そのままこのバクバクと煩い心臓の音も誤魔化されてくれているのを祈っていると、七海さんがサングラスを外して胸元にしまった。ゆっくりと瞬きをして瞼を開くと、大好きなエメラルドグリーンの瞳が現れる。
「…お見合いはどうしたんですか?」
「…丁重に、お断りして参りました。」
そうですか、と淡々と相槌を打ちながら、七海さんが細く溜息を吐き出す。呆れて引いているだろうか、怒っているだろうかとすっかり忘れていた不安が顔を覗かせる。でも、私はもう逃げないと決めたんだ。いつもなら俯いてしまうけれど、握りすぎて指先が白く冷たくなってきた手を開きながら耐えた。が、その分反射的についギュッと目を瞑ってしまって、脳内で自分を叱咤し何秒か置いてからどうにか恐る恐る目を開けて七海さんを見上げる事ができた。
「貴女は、まったく…」
そこには呆れながらも、優しさが滲み出るような眼差しの七海さんがいて喉が小さくなる。

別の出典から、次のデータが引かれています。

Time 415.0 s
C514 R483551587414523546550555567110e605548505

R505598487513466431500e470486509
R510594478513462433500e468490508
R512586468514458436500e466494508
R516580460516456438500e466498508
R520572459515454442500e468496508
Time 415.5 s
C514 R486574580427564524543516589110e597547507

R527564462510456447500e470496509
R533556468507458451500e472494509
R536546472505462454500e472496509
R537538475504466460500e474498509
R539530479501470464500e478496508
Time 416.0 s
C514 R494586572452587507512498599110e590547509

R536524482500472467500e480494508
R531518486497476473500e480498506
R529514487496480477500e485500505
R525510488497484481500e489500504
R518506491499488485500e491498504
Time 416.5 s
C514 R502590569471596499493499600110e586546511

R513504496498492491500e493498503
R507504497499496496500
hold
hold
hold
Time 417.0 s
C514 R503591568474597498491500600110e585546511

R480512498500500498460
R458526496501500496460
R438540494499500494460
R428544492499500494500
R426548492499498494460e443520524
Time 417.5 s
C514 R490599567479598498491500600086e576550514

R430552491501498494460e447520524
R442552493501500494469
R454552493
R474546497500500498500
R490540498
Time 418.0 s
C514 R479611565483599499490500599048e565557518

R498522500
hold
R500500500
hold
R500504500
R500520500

「すみません。でもやっぱり七海さんに気持ちを伝えないと、私…ずっと悔んで後悔して、自分を偽って生きて前に進めない気がして…!」
悪い癖でつい手元に視線を落として、色付いた爪先に意味もなく触れる。そうモゴモゴと言い訳がましく呟いていると、視線の先の自分の手に大きな手が重ねられて、すっぽりと覆い包まれてしまった。
「何を勝手に終わらそうとしてるんですか?」
「え?」
その手は当たり前に七海さんなワケなのだが。とにかく告白しよう!という気持ちで此処まで駆け抜けてきたから、その後のことを想像していなくて返事にキョトンとしてしまった。私の間抜けな様子も気にせずに、七海さんの手は私の指の先まで一本一本確認するように這っていく。
「貴女を落とそうとアプローチし続けて貴女に告白しようとしたら断れ、挙げ句の果てに他のどこの馬の骨ともわからない奴に奪われそうになった時はどうしようかと思いましたが…」
さっきまで冷たくなっていたのに爪先まで熱い。七海さんの一言一言が耳から脳に溶けて、そのまま心臓に届いてるんじゃないかってくらい胸の音が煩い。彼の名前を呼んでみたけど掠れてしまって、でもこんなに至近距離にいるから届いたのか七海さんは小さく笑った。
「私も好きですよ。もう誰にも奪われたくないので、大人しく捕まって下さい。」
そういうと、私の手を掬ってそのまま指先に口付けた。チラリとコチラを見上げる瞳はもう決定事項と言わんばかりに語っていて、もう逃げられそうにないとゴクリと唾を呑み込んだ。